Все это свидетельствует не только об огромной сложности сталинской проблемы в ее сопряжениях с ментальностью российского общества, но и об ущербности политического интеллекта высшей элиты постсталинского СССР, показавшей свою неспособность к решению задач социально-психологического характера и подменявшей анализ прошлого политической риторикой. Постоянно твердя о своей приверженности «диалектическому материализму», партийная власть с ее мощным научно-пропагандистским аппаратом даже и в период «перестройки» не смогла выработать мало-мальски гибкого подхода, чтобы объяснить советскому человеку (да и себе!), в чем же состоит существо этой проблемы — как объяснил, например, своему народу аналогичную проблему, связанную с Мао Цзе-дуном, китайский лидер Дэн Сяо-пин, заявивший, не без доли политического лукавства, что «70 процентов у Мао верно, а 30 — неверно», и тем самым успокоивший общество. (Разумеется, в случае со Сталиным пропорции могли быть иными, но важен сам принцип простого и доходчивого объяснения.)

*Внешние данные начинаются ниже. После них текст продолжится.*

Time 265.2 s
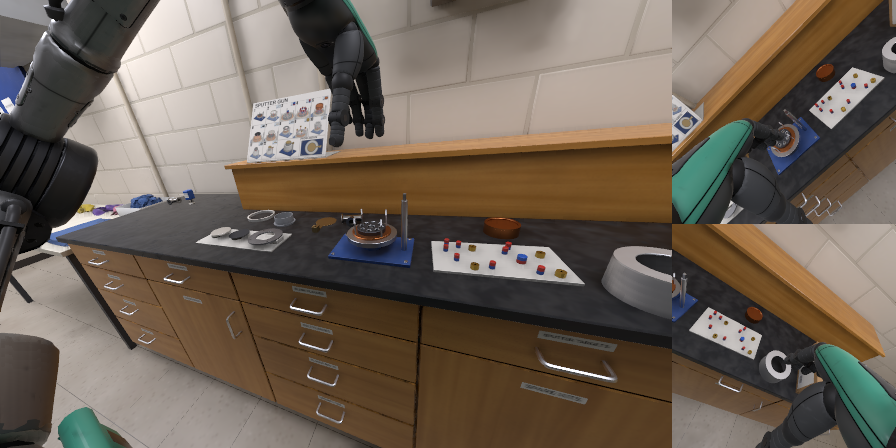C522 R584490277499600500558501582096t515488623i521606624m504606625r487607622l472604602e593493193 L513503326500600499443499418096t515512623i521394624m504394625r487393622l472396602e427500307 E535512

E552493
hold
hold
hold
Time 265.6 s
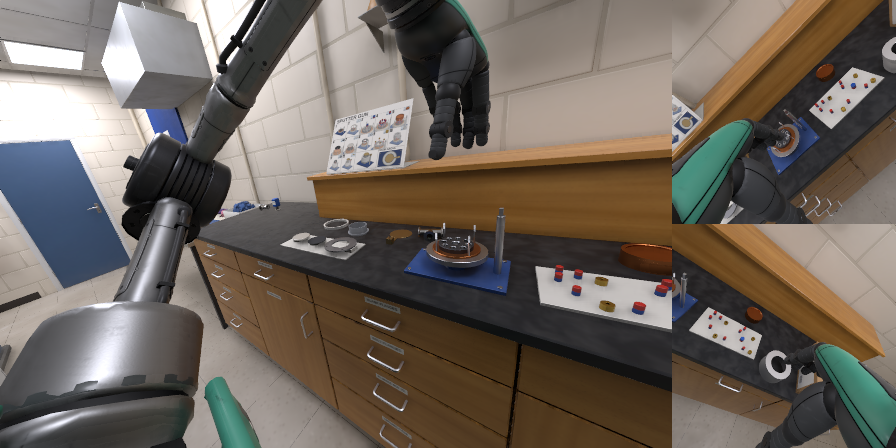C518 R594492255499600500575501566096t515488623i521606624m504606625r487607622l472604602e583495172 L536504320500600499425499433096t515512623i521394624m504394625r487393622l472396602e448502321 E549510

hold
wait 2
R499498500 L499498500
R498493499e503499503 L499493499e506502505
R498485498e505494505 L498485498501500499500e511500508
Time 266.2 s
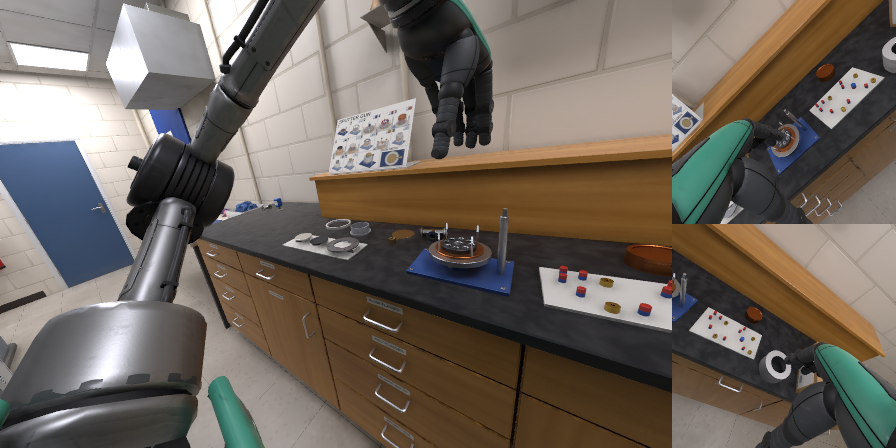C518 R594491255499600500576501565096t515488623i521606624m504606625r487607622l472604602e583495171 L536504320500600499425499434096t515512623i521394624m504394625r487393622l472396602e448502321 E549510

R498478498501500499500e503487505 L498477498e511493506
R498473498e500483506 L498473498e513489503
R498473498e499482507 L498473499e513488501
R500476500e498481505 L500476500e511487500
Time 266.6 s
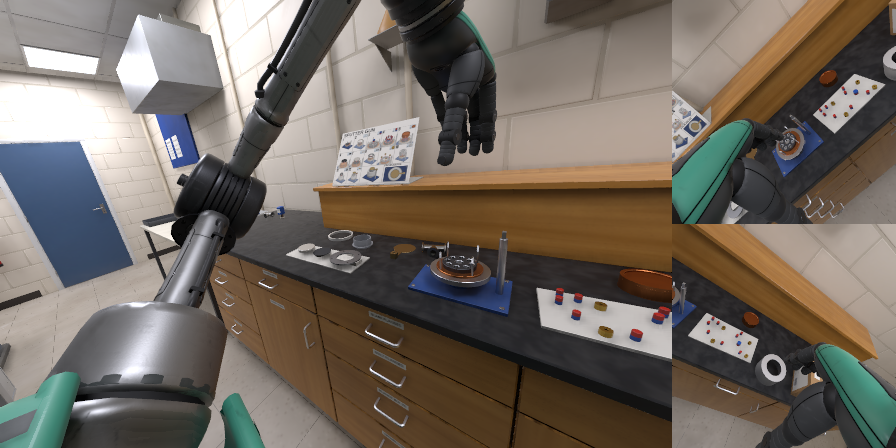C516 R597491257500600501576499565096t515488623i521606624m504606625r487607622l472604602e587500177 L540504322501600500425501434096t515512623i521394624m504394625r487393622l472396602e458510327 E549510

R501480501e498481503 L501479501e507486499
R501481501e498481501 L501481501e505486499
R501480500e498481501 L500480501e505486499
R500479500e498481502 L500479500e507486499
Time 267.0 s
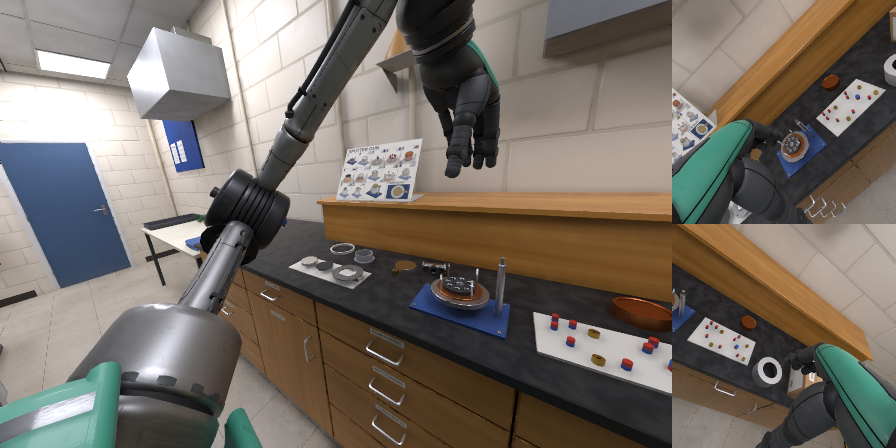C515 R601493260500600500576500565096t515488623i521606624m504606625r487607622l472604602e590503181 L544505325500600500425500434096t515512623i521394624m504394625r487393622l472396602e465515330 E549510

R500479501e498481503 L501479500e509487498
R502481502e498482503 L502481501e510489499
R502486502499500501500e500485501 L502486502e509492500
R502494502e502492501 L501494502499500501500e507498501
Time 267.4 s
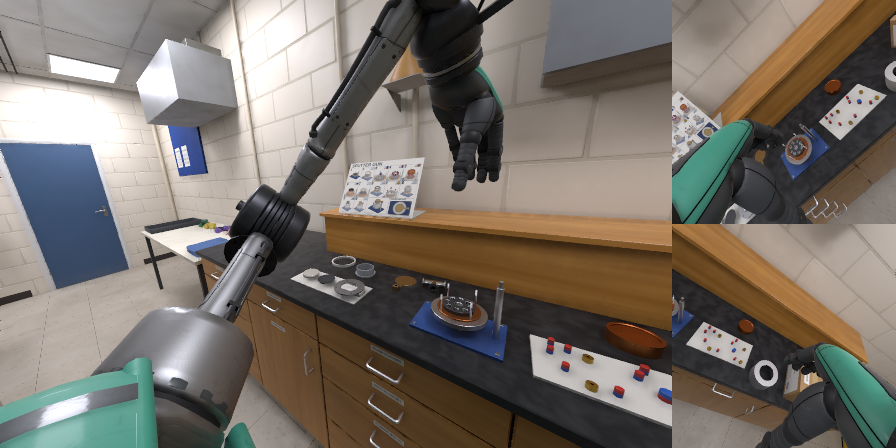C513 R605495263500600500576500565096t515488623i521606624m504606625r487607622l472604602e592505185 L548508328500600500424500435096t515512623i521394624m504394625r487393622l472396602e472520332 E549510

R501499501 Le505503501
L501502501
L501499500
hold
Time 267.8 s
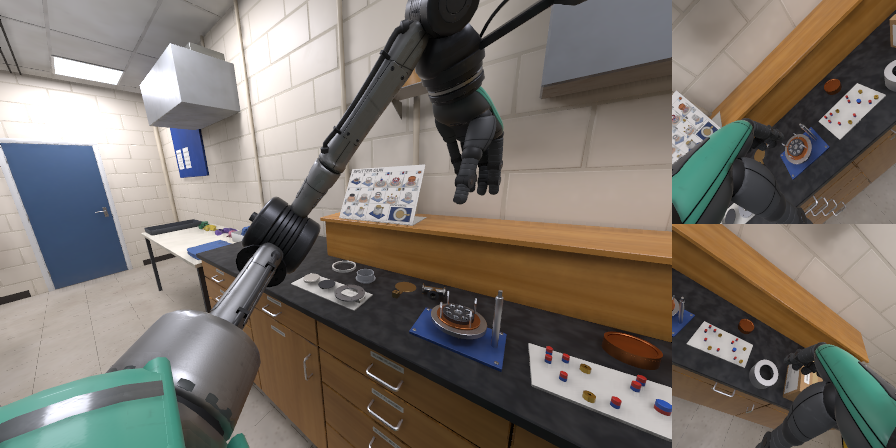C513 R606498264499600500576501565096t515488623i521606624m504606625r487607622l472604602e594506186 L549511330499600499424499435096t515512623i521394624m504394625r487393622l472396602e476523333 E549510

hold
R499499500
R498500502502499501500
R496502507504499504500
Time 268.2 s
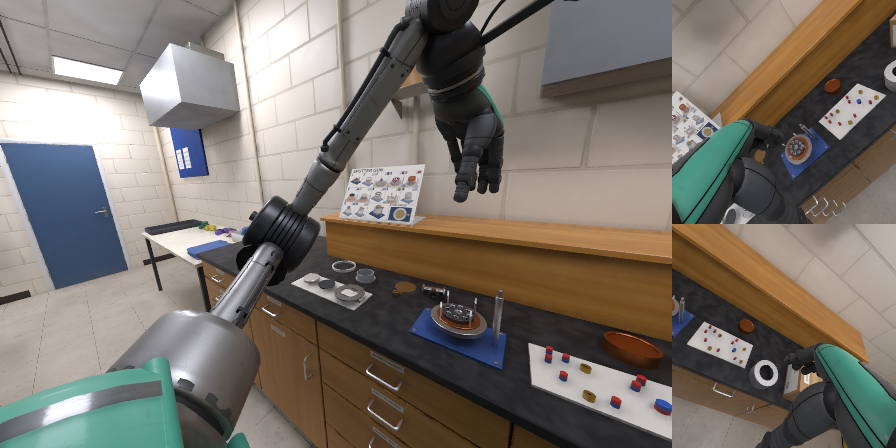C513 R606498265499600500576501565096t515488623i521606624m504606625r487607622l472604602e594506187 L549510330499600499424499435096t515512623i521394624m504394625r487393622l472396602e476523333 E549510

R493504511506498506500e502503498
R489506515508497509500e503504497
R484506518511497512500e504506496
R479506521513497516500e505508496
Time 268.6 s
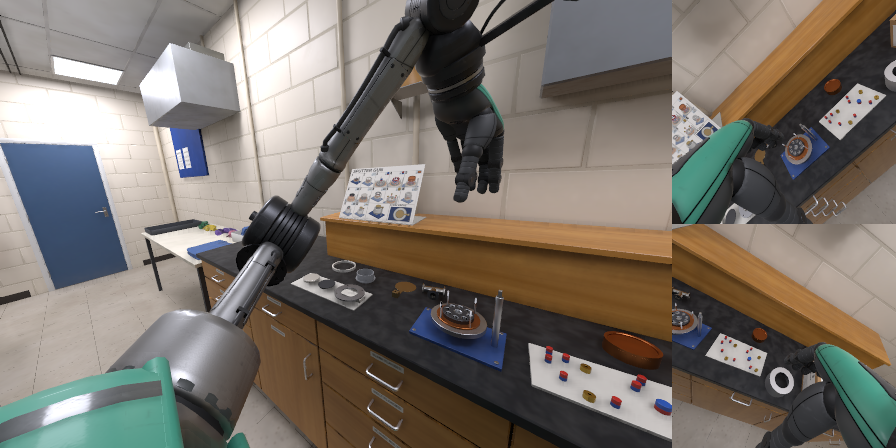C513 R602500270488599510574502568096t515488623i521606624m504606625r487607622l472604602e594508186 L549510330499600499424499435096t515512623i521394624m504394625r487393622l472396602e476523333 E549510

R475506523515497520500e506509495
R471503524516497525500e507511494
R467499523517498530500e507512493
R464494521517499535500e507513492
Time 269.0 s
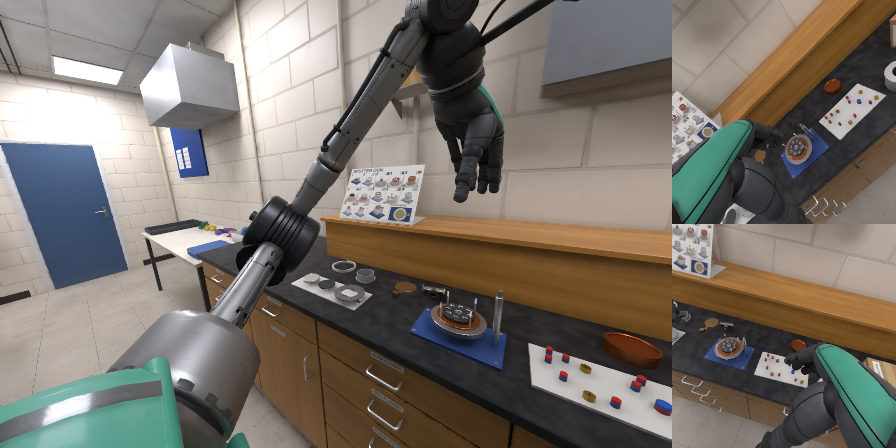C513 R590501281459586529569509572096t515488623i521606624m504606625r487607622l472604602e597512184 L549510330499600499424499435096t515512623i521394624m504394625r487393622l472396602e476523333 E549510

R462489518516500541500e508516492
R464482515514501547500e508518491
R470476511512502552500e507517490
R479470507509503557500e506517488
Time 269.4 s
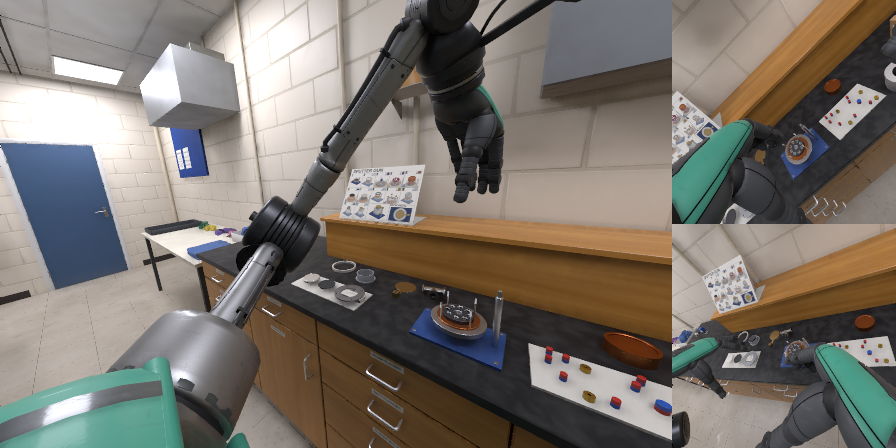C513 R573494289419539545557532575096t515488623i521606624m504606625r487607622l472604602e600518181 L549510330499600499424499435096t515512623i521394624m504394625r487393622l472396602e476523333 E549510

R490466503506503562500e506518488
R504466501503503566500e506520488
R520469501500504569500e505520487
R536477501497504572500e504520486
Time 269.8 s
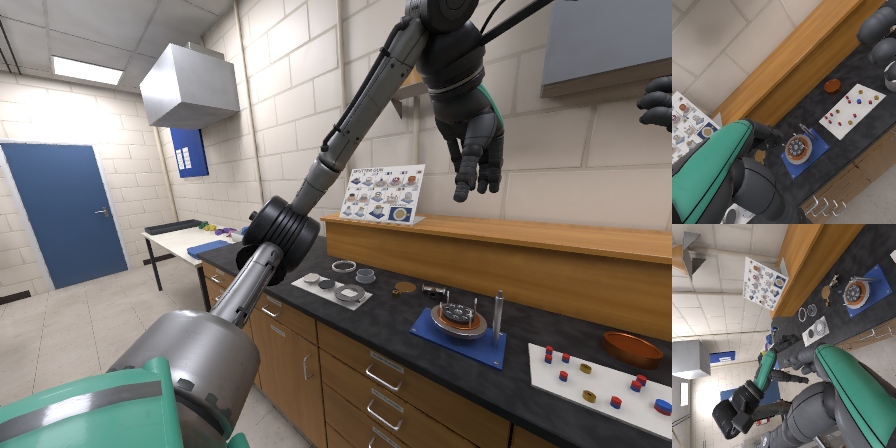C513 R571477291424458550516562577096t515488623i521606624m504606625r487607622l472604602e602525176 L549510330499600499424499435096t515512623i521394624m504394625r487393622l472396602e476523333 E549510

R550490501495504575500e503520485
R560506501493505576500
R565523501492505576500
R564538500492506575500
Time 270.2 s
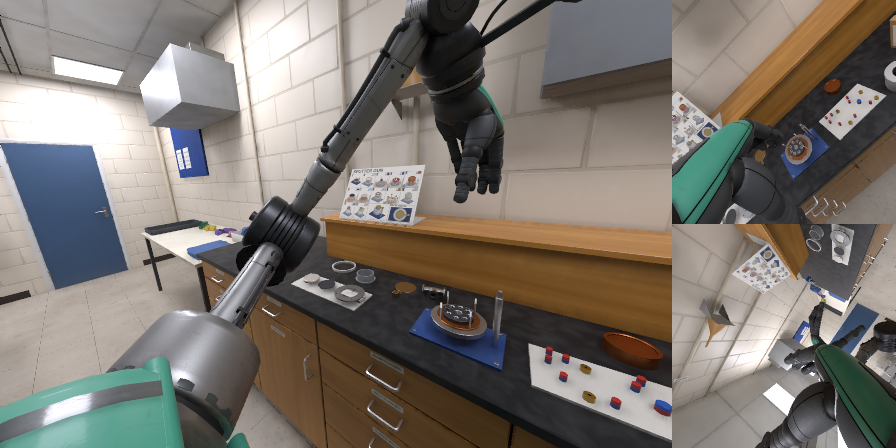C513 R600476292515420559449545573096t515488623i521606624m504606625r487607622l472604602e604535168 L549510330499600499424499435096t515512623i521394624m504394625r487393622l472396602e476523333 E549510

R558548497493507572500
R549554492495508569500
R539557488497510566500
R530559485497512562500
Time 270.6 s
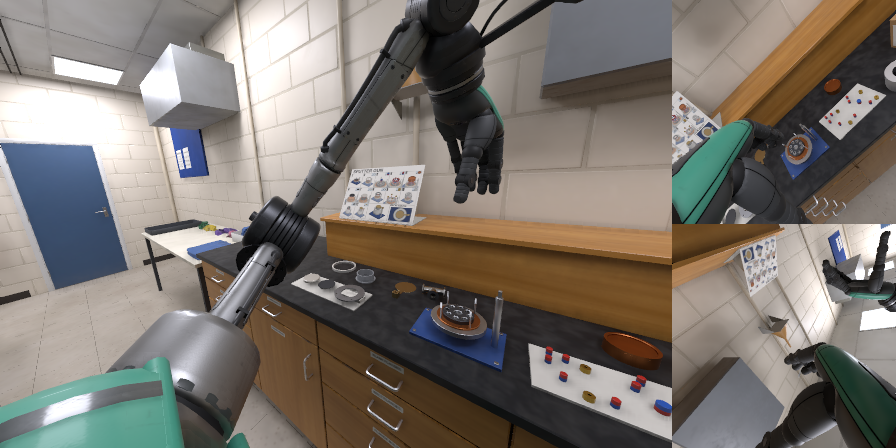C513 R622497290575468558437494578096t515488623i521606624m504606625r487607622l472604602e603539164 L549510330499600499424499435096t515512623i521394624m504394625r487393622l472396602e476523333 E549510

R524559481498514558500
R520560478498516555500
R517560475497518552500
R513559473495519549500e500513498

Следует подчеркнуть, что образ Запада в глазах подавляющего большинства деятелей советской культуры 1960-х гг., как и населения в целом, сохранял преимущественно негативную окраску даже вне влияния пропаганды. Ни европейские страны, ни, тем более, США не рассматривались в качестве образца общественного устройства. Здесь играл роль не только органичный, так называемый «этологический» советский патриотизм, но и более глубокие чувства, основанные на сознании несовместимости всего исторического опыта двух миров. Это отчуждение во многом стимулировалось распространенным на Западе игнорированием специфики и трудностей исторического развития России и нового этапа ее социального бытия в качестве СССР, высокомерным пренебрежением национальным достоинством русского и советского народа или просто непониманием его характера. В этом смысле глубоко знаменательно печально-ироническое резюме А. А. Ахматовой к ее встрече с неким шведским гражданином, навестившим ее в 1961 г.: «.. И была на нем рубашка ослепительно белая, как ангельское крыло. И я думала: пока у нас была война, революция, опять война, пока мы обагряли руки в крови, сидели в блокаде — в Швеции только тем и занимались, что гладили и стирали эту рубашку…» {87}
.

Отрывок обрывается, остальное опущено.